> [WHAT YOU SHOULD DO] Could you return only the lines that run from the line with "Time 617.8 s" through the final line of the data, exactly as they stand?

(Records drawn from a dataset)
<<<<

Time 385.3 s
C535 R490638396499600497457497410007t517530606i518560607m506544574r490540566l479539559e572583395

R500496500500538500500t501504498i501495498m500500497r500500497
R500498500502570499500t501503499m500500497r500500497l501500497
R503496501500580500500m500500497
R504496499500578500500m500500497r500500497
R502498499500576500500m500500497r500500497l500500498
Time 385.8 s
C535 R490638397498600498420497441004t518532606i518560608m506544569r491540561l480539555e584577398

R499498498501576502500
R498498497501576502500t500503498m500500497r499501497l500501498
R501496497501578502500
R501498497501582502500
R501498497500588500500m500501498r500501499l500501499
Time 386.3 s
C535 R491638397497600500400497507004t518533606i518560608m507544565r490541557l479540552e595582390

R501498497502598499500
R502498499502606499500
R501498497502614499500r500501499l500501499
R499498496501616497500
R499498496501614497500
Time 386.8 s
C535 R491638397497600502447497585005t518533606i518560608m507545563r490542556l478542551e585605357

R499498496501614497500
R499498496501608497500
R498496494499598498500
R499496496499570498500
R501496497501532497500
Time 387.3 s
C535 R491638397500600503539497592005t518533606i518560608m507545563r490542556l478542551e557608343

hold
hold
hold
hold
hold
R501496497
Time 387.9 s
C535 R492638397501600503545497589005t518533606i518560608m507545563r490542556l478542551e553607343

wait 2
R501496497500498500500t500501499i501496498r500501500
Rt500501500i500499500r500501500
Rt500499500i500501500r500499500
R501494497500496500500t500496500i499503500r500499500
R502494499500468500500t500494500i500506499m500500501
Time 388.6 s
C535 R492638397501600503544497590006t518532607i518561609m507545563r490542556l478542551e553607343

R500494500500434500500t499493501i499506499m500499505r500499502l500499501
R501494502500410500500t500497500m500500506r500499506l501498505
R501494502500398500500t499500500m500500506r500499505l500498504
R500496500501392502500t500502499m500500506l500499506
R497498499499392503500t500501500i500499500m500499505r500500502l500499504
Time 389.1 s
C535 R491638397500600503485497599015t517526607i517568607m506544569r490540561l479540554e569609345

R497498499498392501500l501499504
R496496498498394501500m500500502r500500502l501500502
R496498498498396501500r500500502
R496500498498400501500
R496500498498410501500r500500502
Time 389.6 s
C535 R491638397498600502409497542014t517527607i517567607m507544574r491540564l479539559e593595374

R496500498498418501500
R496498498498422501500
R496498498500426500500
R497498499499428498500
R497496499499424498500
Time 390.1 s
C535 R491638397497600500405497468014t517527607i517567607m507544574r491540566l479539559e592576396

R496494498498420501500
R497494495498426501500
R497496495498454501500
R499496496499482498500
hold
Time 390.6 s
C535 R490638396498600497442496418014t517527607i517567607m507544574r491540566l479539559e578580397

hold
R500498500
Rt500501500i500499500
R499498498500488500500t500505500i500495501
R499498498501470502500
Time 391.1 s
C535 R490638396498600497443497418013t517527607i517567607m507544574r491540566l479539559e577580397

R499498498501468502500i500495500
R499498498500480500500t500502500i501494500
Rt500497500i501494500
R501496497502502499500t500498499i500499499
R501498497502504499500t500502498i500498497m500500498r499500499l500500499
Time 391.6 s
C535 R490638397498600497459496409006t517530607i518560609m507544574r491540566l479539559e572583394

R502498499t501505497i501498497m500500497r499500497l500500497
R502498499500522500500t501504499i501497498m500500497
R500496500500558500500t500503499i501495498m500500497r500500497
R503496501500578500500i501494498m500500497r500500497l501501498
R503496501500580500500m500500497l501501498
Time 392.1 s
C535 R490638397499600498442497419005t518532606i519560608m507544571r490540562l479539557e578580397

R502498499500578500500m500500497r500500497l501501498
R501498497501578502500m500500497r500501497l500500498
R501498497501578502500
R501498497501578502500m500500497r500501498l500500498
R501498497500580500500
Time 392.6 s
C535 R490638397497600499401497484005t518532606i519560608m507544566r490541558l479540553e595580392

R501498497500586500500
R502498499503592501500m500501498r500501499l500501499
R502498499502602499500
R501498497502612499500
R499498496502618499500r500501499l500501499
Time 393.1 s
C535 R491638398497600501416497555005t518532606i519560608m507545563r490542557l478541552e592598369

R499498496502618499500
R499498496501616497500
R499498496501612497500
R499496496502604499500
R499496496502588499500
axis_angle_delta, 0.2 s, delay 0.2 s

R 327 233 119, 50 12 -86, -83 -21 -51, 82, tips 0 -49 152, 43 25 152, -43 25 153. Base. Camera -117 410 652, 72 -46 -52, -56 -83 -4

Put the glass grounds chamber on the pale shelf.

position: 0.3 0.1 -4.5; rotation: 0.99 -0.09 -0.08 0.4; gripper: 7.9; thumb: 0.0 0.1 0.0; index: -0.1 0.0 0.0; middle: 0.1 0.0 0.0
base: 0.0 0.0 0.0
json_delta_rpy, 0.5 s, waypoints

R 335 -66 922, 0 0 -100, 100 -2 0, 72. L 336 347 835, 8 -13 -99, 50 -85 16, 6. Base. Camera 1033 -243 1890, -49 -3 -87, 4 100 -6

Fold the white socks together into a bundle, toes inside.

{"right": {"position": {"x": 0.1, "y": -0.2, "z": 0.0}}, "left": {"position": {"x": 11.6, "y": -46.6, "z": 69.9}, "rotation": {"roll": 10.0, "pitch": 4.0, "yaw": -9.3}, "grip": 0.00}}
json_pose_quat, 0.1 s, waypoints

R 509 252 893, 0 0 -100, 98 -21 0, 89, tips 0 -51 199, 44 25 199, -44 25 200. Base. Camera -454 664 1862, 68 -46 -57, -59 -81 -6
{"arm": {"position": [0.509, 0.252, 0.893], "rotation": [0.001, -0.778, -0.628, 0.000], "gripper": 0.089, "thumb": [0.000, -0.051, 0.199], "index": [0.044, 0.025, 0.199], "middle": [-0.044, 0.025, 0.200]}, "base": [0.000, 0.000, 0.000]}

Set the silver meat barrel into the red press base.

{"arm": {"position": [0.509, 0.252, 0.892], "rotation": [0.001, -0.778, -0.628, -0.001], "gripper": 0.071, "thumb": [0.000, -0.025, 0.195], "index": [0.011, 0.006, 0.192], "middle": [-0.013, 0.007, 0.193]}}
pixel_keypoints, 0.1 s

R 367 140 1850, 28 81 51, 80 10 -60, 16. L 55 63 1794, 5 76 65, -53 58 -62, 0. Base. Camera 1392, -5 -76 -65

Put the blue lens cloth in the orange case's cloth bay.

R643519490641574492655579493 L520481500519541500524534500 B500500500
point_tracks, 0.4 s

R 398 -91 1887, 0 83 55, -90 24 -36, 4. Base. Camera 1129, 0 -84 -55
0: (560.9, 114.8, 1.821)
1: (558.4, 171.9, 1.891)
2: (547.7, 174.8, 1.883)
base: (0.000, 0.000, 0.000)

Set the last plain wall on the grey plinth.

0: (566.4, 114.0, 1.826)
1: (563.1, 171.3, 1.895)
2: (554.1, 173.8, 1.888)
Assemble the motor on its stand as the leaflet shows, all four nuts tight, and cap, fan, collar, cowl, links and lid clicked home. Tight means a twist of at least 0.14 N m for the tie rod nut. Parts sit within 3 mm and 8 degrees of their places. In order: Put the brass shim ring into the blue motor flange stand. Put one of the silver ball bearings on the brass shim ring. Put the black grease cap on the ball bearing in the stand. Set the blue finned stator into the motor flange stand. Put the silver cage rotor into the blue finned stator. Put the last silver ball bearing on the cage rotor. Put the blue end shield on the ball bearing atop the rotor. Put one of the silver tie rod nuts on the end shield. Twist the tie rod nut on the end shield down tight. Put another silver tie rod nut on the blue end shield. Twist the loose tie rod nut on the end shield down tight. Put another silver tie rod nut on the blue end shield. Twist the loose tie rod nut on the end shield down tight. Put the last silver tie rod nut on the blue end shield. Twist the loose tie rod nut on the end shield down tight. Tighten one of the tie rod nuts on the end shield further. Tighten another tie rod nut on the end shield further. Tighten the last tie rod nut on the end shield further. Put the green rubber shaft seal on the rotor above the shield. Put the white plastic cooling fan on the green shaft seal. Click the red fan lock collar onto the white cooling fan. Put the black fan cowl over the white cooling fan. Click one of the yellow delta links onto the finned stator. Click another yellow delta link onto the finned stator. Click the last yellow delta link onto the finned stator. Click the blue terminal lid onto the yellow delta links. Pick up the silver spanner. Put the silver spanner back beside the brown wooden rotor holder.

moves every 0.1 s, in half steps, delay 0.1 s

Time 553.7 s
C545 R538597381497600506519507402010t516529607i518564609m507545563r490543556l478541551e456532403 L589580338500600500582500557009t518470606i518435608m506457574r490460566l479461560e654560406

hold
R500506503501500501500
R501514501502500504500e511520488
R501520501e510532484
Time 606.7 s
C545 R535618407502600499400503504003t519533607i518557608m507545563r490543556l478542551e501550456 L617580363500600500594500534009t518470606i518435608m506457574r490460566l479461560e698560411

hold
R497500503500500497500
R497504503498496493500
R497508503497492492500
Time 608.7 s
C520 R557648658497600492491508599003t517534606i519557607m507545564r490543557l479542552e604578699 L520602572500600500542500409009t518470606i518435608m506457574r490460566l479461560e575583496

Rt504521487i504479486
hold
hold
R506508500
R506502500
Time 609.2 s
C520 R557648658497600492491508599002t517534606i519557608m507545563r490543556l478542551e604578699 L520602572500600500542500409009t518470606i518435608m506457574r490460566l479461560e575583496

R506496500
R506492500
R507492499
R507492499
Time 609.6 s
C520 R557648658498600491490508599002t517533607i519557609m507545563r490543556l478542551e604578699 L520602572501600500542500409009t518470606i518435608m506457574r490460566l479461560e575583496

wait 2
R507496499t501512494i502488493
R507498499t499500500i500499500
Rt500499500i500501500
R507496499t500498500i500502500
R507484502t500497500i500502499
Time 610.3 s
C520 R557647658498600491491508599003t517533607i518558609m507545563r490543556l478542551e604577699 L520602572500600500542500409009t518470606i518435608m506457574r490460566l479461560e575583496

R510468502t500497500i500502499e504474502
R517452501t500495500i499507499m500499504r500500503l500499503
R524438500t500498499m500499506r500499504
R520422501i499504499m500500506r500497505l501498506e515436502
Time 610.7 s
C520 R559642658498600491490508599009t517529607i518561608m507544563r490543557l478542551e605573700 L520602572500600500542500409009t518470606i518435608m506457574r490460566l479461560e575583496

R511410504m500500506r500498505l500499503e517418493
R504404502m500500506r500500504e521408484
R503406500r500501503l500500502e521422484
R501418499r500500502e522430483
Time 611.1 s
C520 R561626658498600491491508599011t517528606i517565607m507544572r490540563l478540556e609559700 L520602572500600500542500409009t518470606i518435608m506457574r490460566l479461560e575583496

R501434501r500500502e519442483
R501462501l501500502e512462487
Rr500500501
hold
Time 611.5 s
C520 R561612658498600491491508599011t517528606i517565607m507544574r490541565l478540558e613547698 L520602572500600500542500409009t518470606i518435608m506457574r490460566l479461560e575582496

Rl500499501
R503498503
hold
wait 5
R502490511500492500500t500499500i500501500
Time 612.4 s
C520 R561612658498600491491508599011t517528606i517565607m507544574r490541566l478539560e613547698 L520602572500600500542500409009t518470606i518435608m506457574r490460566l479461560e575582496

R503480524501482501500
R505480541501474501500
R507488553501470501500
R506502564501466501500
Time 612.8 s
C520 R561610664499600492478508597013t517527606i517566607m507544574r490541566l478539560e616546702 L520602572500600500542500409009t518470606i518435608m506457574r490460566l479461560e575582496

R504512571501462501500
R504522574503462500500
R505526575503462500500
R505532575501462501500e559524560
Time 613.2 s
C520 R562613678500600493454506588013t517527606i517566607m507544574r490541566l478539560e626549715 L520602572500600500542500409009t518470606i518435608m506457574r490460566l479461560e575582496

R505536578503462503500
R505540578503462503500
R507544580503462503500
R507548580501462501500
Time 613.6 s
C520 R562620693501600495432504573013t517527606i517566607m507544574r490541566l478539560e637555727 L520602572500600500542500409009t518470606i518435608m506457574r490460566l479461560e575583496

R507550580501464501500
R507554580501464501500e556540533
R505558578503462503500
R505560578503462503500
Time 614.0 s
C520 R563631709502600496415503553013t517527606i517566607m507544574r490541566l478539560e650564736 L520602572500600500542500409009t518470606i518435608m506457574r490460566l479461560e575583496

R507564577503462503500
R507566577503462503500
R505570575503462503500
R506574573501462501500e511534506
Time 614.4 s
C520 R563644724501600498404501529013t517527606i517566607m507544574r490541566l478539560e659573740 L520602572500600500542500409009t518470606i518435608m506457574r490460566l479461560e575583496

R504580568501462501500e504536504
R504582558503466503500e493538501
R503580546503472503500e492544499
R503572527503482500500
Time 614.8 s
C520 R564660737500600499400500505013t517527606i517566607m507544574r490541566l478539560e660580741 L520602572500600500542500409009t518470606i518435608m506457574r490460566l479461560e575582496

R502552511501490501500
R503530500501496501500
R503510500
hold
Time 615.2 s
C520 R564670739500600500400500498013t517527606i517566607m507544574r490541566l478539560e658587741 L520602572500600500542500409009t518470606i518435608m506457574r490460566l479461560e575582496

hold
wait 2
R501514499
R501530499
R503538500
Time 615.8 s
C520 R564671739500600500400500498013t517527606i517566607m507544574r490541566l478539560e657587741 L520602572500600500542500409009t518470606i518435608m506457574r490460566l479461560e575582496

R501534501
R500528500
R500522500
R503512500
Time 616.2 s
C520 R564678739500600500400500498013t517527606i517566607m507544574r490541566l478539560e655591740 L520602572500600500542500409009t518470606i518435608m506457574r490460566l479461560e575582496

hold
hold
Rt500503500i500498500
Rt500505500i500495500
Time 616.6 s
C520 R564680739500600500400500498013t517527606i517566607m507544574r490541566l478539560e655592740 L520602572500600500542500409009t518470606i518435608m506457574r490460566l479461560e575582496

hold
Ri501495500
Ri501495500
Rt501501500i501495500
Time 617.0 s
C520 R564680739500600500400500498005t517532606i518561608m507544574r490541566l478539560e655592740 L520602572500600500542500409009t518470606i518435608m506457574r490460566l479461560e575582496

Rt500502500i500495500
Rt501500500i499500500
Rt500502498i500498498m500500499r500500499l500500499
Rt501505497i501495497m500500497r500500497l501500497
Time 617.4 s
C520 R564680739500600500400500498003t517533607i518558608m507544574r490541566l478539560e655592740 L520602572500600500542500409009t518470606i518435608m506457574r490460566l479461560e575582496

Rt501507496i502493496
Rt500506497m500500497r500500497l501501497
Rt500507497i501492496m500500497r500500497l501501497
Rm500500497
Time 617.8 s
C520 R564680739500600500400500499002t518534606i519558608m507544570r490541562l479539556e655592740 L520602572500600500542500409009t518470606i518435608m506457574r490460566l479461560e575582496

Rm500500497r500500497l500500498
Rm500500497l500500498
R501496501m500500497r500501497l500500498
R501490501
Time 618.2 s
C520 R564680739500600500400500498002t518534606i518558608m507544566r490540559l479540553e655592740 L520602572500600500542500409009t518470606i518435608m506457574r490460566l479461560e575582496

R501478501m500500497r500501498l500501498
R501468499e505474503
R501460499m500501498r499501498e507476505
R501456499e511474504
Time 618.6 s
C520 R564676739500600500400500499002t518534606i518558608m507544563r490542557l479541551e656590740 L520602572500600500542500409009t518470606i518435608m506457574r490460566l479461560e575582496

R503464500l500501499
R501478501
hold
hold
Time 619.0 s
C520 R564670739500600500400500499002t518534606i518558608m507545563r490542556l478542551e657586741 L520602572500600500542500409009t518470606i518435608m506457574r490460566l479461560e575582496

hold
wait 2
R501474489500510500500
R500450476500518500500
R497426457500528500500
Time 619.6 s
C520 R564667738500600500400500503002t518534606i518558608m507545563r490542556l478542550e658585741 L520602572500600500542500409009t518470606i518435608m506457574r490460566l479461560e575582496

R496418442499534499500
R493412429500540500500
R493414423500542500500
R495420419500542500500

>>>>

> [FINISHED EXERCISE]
Time 617.8 s
C520 R564680739500600500400500499002t518534606i519558608m507544570r490541562l479539556e655592740 L520602572500600500542500409009t518470606i518435608m506457574r490460566l479461560e575582496

Rm500500497r500500497l500500498
Rm500500497l500500498
R501496501m500500497r500501497l500500498
R501490501
Time 618.2 s
C520 R564680739500600500400500498002t518534606i518558608m507544566r490540559l479540553e655592740 L520602572500600500542500409009t518470606i518435608m506457574r490460566l479461560e575582496

R501478501m500500497r500501498l500501498
R501468499e505474503
R501460499m500501498r499501498e507476505
R501456499e511474504
Time 618.6 s
C520 R564676739500600500400500499002t518534606i518558608m507544563r490542557l479541551e656590740 L520602572500600500542500409009t518470606i518435608m506457574r490460566l479461560e575582496

R503464500l500501499
R501478501
hold
hold
Time 619.0 s
C520 R564670739500600500400500499002t518534606i518558608m507545563r490542556l478542551e657586741 L520602572500600500542500409009t518470606i518435608m506457574r490460566l479461560e575582496

hold
wait 2
R501474489500510500500
R500450476500518500500
R497426457500528500500
Time 619.6 s
C520 R564667738500600500400500503002t518534606i518558608m507545563r490542556l478542550e658585741 L520602572500600500542500409009t518470606i518435608m506457574r490460566l479461560e575582496

R496418442499534499500
R493412429500540500500
R493414423500542500500
R495420419500542500500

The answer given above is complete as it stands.